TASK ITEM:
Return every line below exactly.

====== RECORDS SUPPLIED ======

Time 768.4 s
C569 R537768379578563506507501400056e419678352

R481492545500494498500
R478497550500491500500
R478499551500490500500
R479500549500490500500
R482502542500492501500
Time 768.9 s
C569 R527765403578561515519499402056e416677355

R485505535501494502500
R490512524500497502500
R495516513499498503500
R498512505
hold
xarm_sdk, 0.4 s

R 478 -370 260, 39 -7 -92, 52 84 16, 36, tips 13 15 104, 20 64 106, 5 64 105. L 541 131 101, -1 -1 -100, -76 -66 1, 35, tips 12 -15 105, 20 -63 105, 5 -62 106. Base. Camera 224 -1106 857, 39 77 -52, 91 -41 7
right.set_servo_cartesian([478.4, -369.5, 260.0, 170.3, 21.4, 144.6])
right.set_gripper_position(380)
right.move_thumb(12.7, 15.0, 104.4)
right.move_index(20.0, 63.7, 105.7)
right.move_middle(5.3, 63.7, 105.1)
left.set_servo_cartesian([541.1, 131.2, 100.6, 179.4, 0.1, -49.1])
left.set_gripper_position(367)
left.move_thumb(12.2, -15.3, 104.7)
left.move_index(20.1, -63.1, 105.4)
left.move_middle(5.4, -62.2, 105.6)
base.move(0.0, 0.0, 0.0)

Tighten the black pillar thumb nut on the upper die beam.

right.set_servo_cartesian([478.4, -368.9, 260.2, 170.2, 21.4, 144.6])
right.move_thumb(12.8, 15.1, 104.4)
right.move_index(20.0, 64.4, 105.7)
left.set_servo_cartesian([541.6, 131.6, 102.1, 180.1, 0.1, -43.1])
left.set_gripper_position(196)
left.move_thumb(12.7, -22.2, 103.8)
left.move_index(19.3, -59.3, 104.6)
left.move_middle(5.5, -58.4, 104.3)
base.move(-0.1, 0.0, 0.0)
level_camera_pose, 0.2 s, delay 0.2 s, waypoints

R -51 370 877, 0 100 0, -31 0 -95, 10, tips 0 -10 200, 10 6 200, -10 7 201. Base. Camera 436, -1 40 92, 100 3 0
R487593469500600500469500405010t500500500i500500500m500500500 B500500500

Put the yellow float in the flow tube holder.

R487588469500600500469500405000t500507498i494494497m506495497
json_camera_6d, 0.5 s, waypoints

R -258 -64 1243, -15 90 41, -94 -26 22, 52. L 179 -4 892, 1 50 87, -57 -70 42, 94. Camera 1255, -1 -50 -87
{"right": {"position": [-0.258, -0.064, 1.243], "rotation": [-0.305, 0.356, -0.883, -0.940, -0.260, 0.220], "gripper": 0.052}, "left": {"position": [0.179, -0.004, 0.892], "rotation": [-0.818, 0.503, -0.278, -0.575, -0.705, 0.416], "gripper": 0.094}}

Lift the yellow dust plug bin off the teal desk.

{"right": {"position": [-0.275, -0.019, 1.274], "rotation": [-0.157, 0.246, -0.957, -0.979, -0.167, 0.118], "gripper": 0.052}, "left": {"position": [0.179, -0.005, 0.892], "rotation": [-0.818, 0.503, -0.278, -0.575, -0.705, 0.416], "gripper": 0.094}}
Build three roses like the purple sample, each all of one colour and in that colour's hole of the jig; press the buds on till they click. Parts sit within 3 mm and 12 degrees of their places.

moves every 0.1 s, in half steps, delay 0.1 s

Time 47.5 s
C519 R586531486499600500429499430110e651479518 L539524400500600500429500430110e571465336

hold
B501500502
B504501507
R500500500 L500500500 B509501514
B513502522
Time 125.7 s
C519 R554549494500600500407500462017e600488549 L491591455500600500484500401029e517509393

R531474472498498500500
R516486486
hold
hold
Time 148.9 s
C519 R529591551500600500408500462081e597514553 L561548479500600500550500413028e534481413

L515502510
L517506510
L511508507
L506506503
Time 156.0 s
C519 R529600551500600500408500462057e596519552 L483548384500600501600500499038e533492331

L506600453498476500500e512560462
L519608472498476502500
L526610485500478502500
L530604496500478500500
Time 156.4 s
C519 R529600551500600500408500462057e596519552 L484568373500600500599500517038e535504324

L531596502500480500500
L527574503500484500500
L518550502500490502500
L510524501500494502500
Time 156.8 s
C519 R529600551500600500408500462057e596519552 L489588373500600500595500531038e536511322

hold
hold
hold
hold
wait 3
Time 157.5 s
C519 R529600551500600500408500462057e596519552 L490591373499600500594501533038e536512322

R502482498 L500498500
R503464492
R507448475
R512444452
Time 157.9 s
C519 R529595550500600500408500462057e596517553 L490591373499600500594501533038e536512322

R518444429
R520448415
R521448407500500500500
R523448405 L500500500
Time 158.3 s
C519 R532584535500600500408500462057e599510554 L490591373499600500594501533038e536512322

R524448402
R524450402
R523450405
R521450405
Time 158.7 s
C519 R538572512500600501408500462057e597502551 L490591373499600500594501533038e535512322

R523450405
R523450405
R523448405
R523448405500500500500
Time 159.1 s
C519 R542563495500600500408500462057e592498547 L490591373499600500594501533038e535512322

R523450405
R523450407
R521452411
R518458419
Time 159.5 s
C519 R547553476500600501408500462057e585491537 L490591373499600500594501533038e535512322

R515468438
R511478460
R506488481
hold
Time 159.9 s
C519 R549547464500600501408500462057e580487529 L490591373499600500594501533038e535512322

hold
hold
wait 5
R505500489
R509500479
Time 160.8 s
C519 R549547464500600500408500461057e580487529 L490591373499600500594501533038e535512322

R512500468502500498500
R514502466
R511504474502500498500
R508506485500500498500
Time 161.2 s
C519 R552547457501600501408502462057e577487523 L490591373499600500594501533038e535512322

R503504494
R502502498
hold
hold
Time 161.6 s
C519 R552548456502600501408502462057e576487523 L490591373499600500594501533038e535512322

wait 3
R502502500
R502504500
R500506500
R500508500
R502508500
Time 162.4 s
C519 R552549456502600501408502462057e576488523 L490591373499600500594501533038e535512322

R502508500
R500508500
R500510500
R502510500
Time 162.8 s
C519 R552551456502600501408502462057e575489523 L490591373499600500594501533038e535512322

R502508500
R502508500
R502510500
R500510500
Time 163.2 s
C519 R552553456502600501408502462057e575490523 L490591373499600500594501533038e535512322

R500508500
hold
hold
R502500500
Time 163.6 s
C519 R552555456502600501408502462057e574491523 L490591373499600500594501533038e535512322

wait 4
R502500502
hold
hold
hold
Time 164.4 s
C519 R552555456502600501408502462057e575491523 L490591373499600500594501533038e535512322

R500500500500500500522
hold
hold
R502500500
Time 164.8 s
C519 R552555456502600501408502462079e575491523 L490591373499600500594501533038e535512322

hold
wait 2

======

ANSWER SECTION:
Time 768.4 s
C569 R537768379578563506507501400056e419678352

R481492545500494498500
R478497550500491500500
R478499551500490500500
R479500549500490500500
R482502542500492501500
Time 768.9 s
C569 R527765403578561515519499402056e416677355

R485505535501494502500
R490512524500497502500
R495516513499498503500
R498512505
hold
xarm_sdk, 0.4 s

R 478 -370 260, 39 -7 -92, 52 84 16, 36, tips 13 15 104, 20 64 106, 5 64 105. L 541 131 101, -1 -1 -100, -76 -66 1, 35, tips 12 -15 105, 20 -63 105, 5 -62 106. Base. Camera 224 -1106 857, 39 77 -52, 91 -41 7
right.set_servo_cartesian([478.4, -369.5, 260.0, 170.3, 21.4, 144.6])
right.set_gripper_position(380)
right.move_thumb(12.7, 15.0, 104.4)
right.move_index(20.0, 63.7, 105.7)
right.move_middle(5.3, 63.7, 105.1)
left.set_servo_cartesian([541.1, 131.2, 100.6, 179.4, 0.1, -49.1])
left.set_gripper_position(367)
left.move_thumb(12.2, -15.3, 104.7)
left.move_index(20.1, -63.1, 105.4)
left.move_middle(5.4, -62.2, 105.6)
base.move(0.0, 0.0, 0.0)

Tighten the black pillar thumb nut on the upper die beam.

right.set_servo_cartesian([478.4, -368.9, 260.2, 170.2, 21.4, 144.6])
right.move_thumb(12.8, 15.1, 104.4)
right.move_index(20.0, 64.4, 105.7)
left.set_servo_cartesian([541.6, 131.6, 102.1, 180.1, 0.1, -43.1])
left.set_gripper_position(196)
left.move_thumb(12.7, -22.2, 103.8)
left.move_index(19.3, -59.3, 104.6)
left.move_middle(5.5, -58.4, 104.3)
base.move(-0.1, 0.0, 0.0)
level_camera_pose, 0.2 s, delay 0.2 s, waypoints

R -51 370 877, 0 100 0, -31 0 -95, 10, tips 0 -10 200, 10 6 200, -10 7 201. Base. Camera 436, -1 40 92, 100 3 0
R487593469500600500469500405010t500500500i500500500m500500500 B500500500

Put the yellow float in the flow tube holder.

R487588469500600500469500405000t500507498i494494497m506495497
json_camera_6d, 0.5 s, waypoints

R -258 -64 1243, -15 90 41, -94 -26 22, 52. L 179 -4 892, 1 50 87, -57 -70 42, 94. Camera 1255, -1 -50 -87
{"right": {"position": [-0.258, -0.064, 1.243], "rotation": [-0.305, 0.356, -0.883, -0.940, -0.260, 0.220], "gripper": 0.052}, "left": {"position": [0.179, -0.004, 0.892], "rotation": [-0.818, 0.503, -0.278, -0.575, -0.705, 0.416], "gripper": 0.094}}

Lift the yellow dust plug bin off the teal desk.

{"right": {"position": [-0.275, -0.019, 1.274], "rotation": [-0.157, 0.246, -0.957, -0.979, -0.167, 0.118], "gripper": 0.052}, "left": {"position": [0.179, -0.005, 0.892], "rotation": [-0.818, 0.503, -0.278, -0.575, -0.705, 0.416], "gripper": 0.094}}
Build three roses like the purple sample, each all of one colour and in that colour's hole of the jig; press the buds on till they click. Parts sit within 3 mm and 12 degrees of their places.

moves every 0.1 s, in half steps, delay 0.1 s

Time 47.5 s
C519 R586531486499600500429499430110e651479518 L539524400500600500429500430110e571465336

hold
B501500502
B504501507
R500500500 L500500500 B509501514
B513502522
Time 125.7 s
C519 R554549494500600500407500462017e600488549 L491591455500600500484500401029e517509393

R531474472498498500500
R516486486
hold
hold
Time 148.9 s
C519 R529591551500600500408500462081e597514553 L561548479500600500550500413028e534481413

L515502510
L517506510
L511508507
L506506503
Time 156.0 s
C519 R529600551500600500408500462057e596519552 L483548384500600501600500499038e533492331

L506600453498476500500e512560462
L519608472498476502500
L526610485500478502500
L530604496500478500500
Time 156.4 s
C519 R529600551500600500408500462057e596519552 L484568373500600500599500517038e535504324

L531596502500480500500
L527574503500484500500
L518550502500490502500
L510524501500494502500
Time 156.8 s
C519 R529600551500600500408500462057e596519552 L489588373500600500595500531038e536511322

hold
hold
hold
hold
wait 3
Time 157.5 s
C519 R529600551500600500408500462057e596519552 L490591373499600500594501533038e536512322

R502482498 L500498500
R503464492
R507448475
R512444452
Time 157.9 s
C519 R529595550500600500408500462057e596517553 L490591373499600500594501533038e536512322

R518444429
R520448415
R521448407500500500500
R523448405 L500500500
Time 158.3 s
C519 R532584535500600500408500462057e599510554 L490591373499600500594501533038e536512322

R524448402
R524450402
R523450405
R521450405
Time 158.7 s
C519 R538572512500600501408500462057e597502551 L490591373499600500594501533038e535512322

R523450405
R523450405
R523448405
R523448405500500500500
Time 159.1 s
C519 R542563495500600500408500462057e592498547 L490591373499600500594501533038e535512322

R523450405
R523450407
R521452411
R518458419
Time 159.5 s
C519 R547553476500600501408500462057e585491537 L490591373499600500594501533038e535512322

R515468438
R511478460
R506488481
hold
Time 159.9 s
C519 R549547464500600501408500462057e580487529 L490591373499600500594501533038e535512322

hold
hold
wait 5
R505500489
R509500479
Time 160.8 s
C519 R549547464500600500408500461057e580487529 L490591373499600500594501533038e535512322

R512500468502500498500
R514502466
R511504474502500498500
R508506485500500498500
Time 161.2 s
C519 R552547457501600501408502462057e577487523 L490591373499600500594501533038e535512322

R503504494
R502502498
hold
hold
Time 161.6 s
C519 R552548456502600501408502462057e576487523 L490591373499600500594501533038e535512322

wait 3
R502502500
R502504500
R500506500
R500508500
R502508500
Time 162.4 s
C519 R552549456502600501408502462057e576488523 L490591373499600500594501533038e535512322

R502508500
R500508500
R500510500
R502510500
Time 162.8 s
C519 R552551456502600501408502462057e575489523 L490591373499600500594501533038e535512322

R502508500
R502508500
R502510500
R500510500
Time 163.2 s
C519 R552553456502600501408502462057e575490523 L490591373499600500594501533038e535512322

R500508500
hold
hold
R502500500
Time 163.6 s
C519 R552555456502600501408502462057e574491523 L490591373499600500594501533038e535512322

wait 4
R502500502
hold
hold
hold
Time 164.4 s
C519 R552555456502600501408502462057e575491523 L490591373499600500594501533038e535512322

R500500500500500500522
hold
hold
R502500500
Time 164.8 s
C519 R552555456502600501408502462079e575491523 L490591373499600500594501533038e535512322

hold
wait 2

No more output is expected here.